While use of a weapon or physical force is normally justified by police officials on the grounds of officer self-defence (sometimes rightly and sometimes wrongly), use of racial slurs or sexual humiliation by police has no credible justification on the grounds of officer self-defence. This raises a question: do small geographic areas with disproportionately high rates of racial disparities in police shootings of unarmed civilians also show disproportionately high rates of racially motivated psychological or sexual victimisation that serves no purpose in terms of community protection or officer self-defence? If so, such data might provide reason to believe that racial animus rather than response to crime might be an important driver of racial disparities in police use of force in that area. The methods introduced by DeVylder et al. (Reference DeVylder, Oh, Nam, Sharpe, Lehmann and Link2016) will allow researchers to conduct such tests.
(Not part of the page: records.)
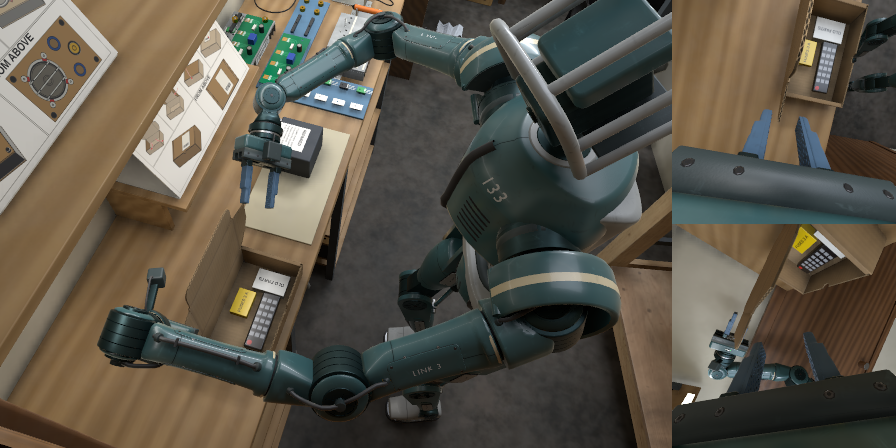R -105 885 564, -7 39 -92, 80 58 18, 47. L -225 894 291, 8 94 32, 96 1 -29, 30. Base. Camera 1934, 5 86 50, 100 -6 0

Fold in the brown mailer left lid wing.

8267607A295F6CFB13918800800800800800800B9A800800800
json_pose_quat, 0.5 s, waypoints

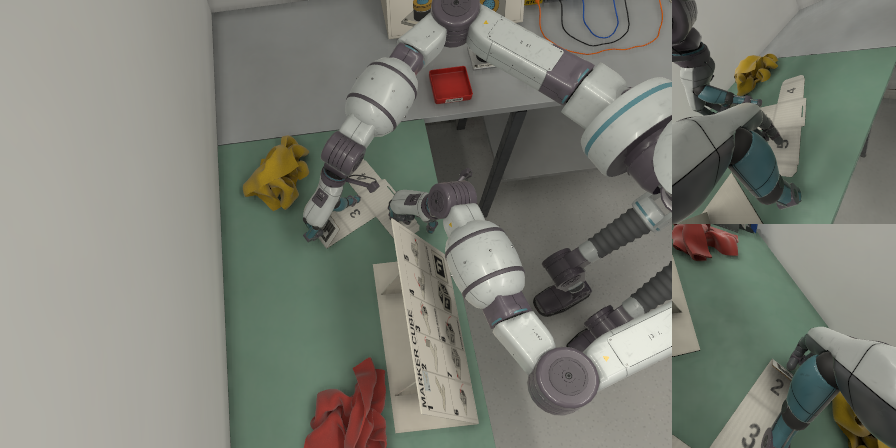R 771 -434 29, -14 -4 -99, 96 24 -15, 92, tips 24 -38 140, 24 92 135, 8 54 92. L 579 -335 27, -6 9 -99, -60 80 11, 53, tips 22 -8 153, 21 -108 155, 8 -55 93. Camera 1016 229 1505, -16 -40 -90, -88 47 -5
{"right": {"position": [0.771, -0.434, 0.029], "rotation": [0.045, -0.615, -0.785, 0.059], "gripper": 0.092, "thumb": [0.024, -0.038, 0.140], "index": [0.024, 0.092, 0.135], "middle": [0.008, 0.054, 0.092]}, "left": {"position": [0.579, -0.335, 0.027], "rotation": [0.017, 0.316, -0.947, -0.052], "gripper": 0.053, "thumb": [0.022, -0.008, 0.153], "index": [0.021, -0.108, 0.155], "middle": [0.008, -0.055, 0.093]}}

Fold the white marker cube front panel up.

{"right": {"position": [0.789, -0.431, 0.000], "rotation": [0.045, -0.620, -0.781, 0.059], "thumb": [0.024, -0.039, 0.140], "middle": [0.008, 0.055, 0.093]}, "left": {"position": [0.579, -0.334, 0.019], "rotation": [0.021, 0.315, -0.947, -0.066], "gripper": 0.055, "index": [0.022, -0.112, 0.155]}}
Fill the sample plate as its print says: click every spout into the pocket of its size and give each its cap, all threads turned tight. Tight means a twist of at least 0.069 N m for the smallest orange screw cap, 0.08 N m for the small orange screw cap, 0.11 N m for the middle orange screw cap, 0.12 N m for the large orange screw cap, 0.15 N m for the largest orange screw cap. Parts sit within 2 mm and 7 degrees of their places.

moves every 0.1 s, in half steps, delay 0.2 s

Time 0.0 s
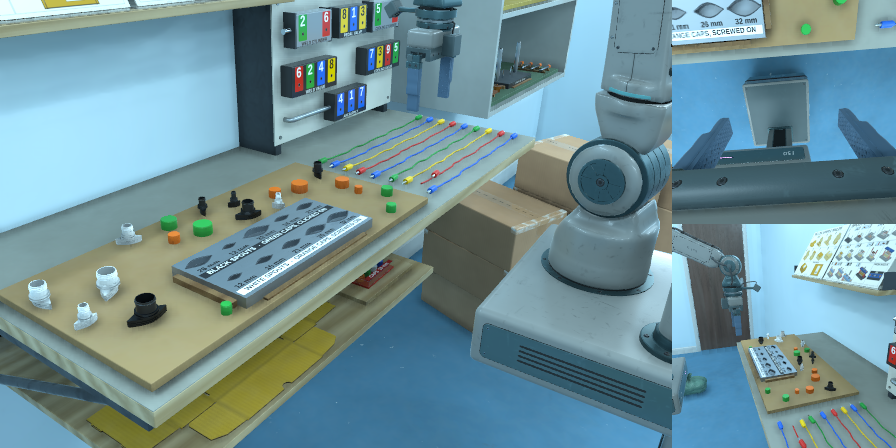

(4) Finally, DeVylder et al. (Reference DeVylder, Oh, Nam, Sharpe, Lehmann and Link2016) present only fully pooled analyses of the data, and do not seem to have publicly released the raw data, statistical methodology, or code used in their analysis. Open statistical methods and data are essential to the scientific process – others in the field should be able to replicate and review analyses to check for errors and robustness to alternative model specifications. Additionally, if data are open, it facilitates new analyses by others that the authors themselves may not have initially considered. The authors do state that: ‘The complete data set is available on request from the principal investigator and corresponding author.’ But the Center for Open Science states that the standard for open data should be that: ‘Digitally-shareable data are publicly available on an open-access repository. The data must have a persistent identifier and be provided in a format that is time-stamped, immutable and permanent.’
Although this study carries much value as presented, there are greater analytical and policy advantages to a sharper focus on fine-scale variation in police victimisation. For example, we would learn much more from analysing how police victimisation is structured by geography, than by analysing the central tendency across a few large cities. The potential of the ecological inference fallacy looms large over most published analyses of police victimisation – including my own. Part of the value in this work by DeVylder et al. (Reference DeVylder, Oh, Nam, Sharpe, Lehmann and Link2016) is that their methods produce individual-level data; while variables like ‘crime rate’ will always be aggregate-level variables, the data produced by DeVylder et al. (Reference DeVylder, Oh, Nam, Sharpe, Lehmann and Link2016) should allow analysis at a much finer scale than the county-level data that previous research has focused on in the past. If zip-code level indicator variables are available, the literature would benefit from a multi-level reanalysis of these data.
Because of the value of this work and the importance of the data collected herein, I think it would be a benefit to the field to see this data set and all of the survey tools placed in a GitHub repository. Then, anybody who feels so inclined could easily reanalyse the data, extend this initial analysis, or implement the same study in new cities.